“Oh dear!” she said to herself, “was there ever such a long afternoon? How I wish Phoebe would come to see me! How I wish that I had my darling Sophia Maria again! I might make some more clothes for her; there are all kinds of odds and ends in nurse’s basket, and she would not mind my rummaging in it. But there! I really have not the energy. How dull it is! I wonder if Kitty will bring me a special bunch of primroses, and if they will be big ones with long stems, the sort mother used to love. Oh dear! I am tired.”

She yawned, shut up the book which she had already read, and taking Jack into her arras, kissed him on his little round forehead.

Just then a memory came to her. Kitty had been anxious about one of the white rats that morning. It was her favourite rat, Pip. Pip had not been well; he had refused his breakfast—an almost unheard-of thing in the annals of the rat world. Even a nut did not tempt him, and he had turned away from a piece of cheese. Kitty adored Pip. He was a large, rather dangerous rat. Nan as a rule kept a wide berth when she was asked to visit the rats and mice, for Pip had very sharp teeth, and a vicious way of darting at you and giving you a sharp bite. But Nan now thought of him with much interest. The very last thing Kitty had said before she went out was this:

“I sha’n’t enjoy myself very much after all, for Pip is not well. I cannot think what is the matter with him. I should just break my heart if anything happened to my darling Pip.”

Nan had asked one or two questions, and Kitty had turned round and looked at her.

“Oh! you can do nothing,” she said. “I have put him away from Glitter and Snap. I think he looks very bad indeed; he must have eaten something poisonous. No, please, do not go near the room, Nan, whatever you do, for you know you have not the slightest control over the rats and mice.”

Now Nan thought of the sick rat, and a curious and ever-increasing desire to go and look at him, to find out if he were better, if he had eaten the cheese which Kitty had last tried to tempt him with, took possession of her.

“It can do no harm,” she thought. “I will just go and have a peep; it certainly can do no harm. I shall be very careful; I will just open the door and look in.”

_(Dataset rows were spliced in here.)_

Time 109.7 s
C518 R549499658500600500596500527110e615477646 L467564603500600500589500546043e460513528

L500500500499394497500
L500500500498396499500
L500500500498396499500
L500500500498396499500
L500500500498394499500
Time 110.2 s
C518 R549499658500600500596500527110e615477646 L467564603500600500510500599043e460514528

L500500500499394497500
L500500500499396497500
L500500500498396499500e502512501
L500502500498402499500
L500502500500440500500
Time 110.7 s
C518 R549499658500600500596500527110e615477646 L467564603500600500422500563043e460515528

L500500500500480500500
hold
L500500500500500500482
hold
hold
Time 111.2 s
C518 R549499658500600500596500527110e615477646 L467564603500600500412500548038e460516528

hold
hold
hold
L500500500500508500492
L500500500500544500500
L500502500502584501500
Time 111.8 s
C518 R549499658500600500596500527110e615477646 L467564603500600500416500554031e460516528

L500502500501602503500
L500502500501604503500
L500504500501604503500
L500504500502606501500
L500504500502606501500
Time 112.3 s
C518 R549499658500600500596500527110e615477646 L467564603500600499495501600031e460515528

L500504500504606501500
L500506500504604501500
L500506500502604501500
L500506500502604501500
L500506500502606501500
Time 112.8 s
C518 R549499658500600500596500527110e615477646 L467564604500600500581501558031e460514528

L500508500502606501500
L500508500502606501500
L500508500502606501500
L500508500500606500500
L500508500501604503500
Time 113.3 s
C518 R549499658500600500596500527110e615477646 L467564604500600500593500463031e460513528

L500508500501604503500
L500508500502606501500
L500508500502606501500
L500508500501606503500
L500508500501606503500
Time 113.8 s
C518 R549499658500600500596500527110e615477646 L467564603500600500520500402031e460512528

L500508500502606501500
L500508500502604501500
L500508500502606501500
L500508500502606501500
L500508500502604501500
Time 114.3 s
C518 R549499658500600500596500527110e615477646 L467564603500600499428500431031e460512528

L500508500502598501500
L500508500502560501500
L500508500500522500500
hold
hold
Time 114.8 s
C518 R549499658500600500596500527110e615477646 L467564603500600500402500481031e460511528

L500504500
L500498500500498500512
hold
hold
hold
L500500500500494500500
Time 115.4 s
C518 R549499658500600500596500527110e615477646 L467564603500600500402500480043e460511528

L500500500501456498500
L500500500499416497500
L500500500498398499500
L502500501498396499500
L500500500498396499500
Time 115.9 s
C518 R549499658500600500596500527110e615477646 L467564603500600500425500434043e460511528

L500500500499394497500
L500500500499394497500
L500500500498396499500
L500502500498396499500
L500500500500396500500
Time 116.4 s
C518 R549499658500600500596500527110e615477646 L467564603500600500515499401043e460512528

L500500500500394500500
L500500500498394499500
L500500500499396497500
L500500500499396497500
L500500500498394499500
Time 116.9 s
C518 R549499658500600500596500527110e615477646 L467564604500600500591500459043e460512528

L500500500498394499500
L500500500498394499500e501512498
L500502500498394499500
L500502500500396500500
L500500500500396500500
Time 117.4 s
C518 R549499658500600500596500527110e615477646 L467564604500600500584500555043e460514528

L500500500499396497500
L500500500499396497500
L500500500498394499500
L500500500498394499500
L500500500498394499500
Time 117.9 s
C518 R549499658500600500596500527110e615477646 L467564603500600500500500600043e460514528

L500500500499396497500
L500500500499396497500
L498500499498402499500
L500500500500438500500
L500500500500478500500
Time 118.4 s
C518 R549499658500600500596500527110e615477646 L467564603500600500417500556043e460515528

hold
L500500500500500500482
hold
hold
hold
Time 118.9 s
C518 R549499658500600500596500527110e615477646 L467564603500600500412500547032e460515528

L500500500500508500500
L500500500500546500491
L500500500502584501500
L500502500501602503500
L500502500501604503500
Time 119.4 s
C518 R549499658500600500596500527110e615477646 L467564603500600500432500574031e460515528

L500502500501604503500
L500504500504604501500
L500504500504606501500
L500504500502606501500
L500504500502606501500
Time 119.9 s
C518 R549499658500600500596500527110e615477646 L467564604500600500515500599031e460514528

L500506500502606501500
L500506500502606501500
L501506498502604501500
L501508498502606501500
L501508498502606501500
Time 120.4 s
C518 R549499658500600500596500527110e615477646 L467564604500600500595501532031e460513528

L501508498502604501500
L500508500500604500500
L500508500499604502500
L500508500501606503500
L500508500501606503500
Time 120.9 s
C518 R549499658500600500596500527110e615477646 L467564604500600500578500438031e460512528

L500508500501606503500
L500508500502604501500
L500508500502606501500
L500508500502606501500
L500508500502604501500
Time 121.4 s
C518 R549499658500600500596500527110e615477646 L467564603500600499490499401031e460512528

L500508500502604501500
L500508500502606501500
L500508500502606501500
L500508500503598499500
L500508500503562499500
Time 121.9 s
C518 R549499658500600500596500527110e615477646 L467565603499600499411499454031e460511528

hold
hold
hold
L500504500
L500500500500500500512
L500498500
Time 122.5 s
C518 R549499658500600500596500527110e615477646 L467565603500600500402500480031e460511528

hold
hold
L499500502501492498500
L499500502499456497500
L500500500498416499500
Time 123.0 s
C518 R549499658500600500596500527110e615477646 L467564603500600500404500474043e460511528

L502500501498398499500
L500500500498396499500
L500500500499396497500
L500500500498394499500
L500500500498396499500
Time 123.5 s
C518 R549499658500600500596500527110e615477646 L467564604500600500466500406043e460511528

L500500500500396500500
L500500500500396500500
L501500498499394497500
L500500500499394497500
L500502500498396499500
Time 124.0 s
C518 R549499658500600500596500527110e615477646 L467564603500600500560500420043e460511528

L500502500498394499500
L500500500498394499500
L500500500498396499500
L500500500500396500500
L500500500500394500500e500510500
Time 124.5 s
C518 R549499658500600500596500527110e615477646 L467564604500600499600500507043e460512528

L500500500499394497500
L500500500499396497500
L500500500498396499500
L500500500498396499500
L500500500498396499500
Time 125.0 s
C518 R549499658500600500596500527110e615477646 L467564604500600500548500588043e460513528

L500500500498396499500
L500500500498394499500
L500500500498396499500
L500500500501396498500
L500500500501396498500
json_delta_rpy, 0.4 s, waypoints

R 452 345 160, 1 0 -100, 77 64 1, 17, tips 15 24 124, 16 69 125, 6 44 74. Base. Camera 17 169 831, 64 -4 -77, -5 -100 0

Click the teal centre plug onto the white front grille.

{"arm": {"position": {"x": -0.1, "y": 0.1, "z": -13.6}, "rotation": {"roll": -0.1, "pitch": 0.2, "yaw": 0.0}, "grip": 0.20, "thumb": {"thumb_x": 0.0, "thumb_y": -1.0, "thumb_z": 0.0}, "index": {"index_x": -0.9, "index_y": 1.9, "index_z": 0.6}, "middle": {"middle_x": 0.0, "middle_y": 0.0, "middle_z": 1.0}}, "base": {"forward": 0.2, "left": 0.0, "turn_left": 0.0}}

Notwithstanding the pain in her foot, Nan contrived to limp up to the attics. There were five or six attics on the next floor—large rooms, all of them. The smallest one, that facing the stairs, had been given over to the girls for their pets. They owned several boxes of mice, different kinds of breeds—harvest mice, dormice, Japanese mice, white mice. Nan considered all the mice most fascinating. At the opposite side of the room were the cages where the rats reposed.

Nan knew Pip very well by appearance. He was snowy white, had a long, hairless tail, and a little patch of black just behind his left ear. It was a tiny patch of black, and Kitty considered it one of his beauties. Nan opened the door softly now and went in. She had left it a little ajar, not thinking much of what she was doing. When she entered the room her dullness vanished on the spot. She could examine one cage after the other; could poke in her hand and draw it away again when the mice tried to bite her. There were a lot of little baby mice in one cage. She thought it would be nothing short of bliss to examine them, to count them, and to see what they were really like. But of course the sick rat, Pip, must have her first attentions. He was in a cage all alone—by no means a perfect cage, for it was broken at one side. Kitty, however, had secured it against the chance of the rat’s escape by leaning a bit of board up against the broken side. Nan knew nothing of this; she moved the cage so as to get it into a better light, and peering down, looked at the sick rat. He was lying curled up in the bottom of his cage, but the sudden movement and the sight of Nan’s comparatively unfamiliar face gazing at him caused Pip to become wide awake. At that instant a thrill of fear shot through his rodent heart. Nan, without knowing it, had caused the piece of wood to slip. The very next instant the rat was out of his cage, and was scuttling as fast as ever he could rush across the floor.